Philosophe, professeur à l’Ecole polytechnique, animateur de l’émission Répliques, sur France Culture, Alain Finkielkraut poursuit, de livre en livre, les avatars de la religion du progrès. Moderne et antimoderne à la fois, il défend la notion de transmission et de culture classique, contre le tout-culturel et le tout-multiculturel. Il publie ce mois-ci Un cœur intelligent, un voyage intime à travers les grandes œuvres de la littérature.
Le Spectacle du Monde – Propos recueillis par François Bousquet
Où vous situez-vous par rapport à la modernité ?
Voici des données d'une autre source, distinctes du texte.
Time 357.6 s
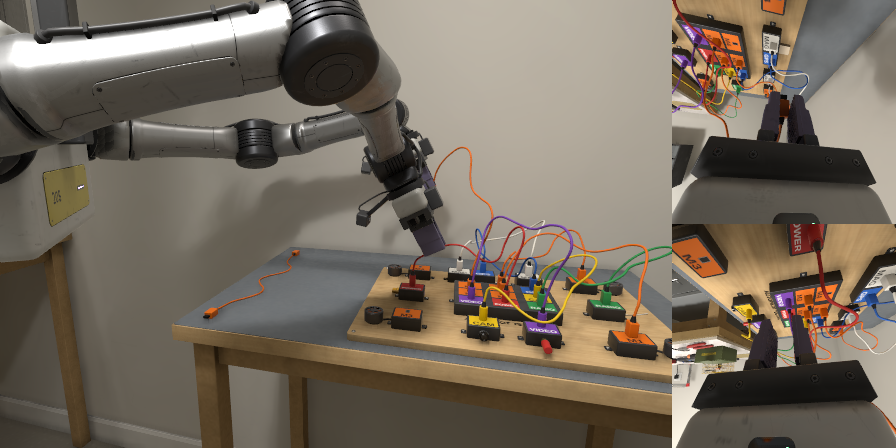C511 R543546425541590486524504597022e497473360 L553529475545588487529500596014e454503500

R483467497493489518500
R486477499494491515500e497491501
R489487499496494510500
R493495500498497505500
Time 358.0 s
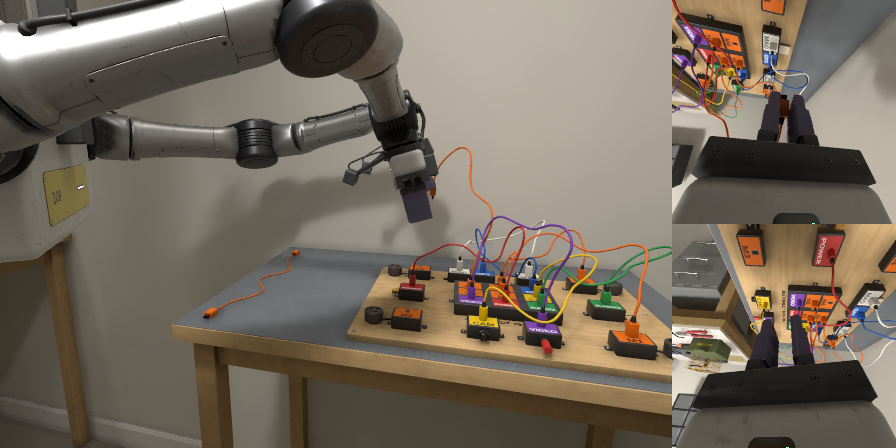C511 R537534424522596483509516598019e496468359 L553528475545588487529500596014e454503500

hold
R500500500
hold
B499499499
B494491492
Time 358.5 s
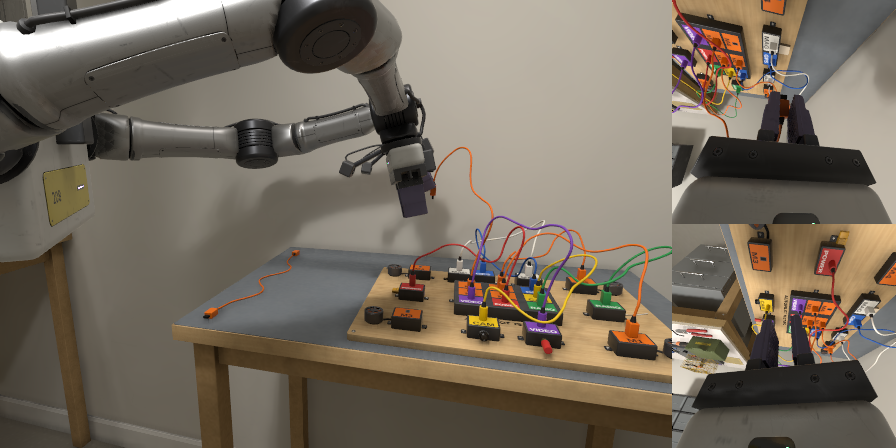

A l’intérieur, bien sûr, comme tout le monde. Mais chemin faisant, je me suis rendu compte que je ne pouvais plus adhérer aux slogans des années 1960 et 1970, du type « Cours camarade, le vieux monde est derrière toi ! », parce que je suis moi-même issu d’un vieux monde, le monde juif notamment, en voie de disparition. C’est sans doute la raison profonde de mon allergie, sinon à la modernité, du moins à l’amour éperdu de l’avenir et à la détestation du passé qui l’accompagne. Le mot d’ordre de Rimbaud – « Il faut être absolument moderne » – a perdu pour moi toute valeur. Je dirai plutôt, avec Albert Camus, que, si chaque génération se croit vouée à refaire le monde, la tâche de la nôtre est différente : elle consiste à empêcher que le monde ne se défasse. Continuer la lecture de “On lit pour avoir un coeur intelligent”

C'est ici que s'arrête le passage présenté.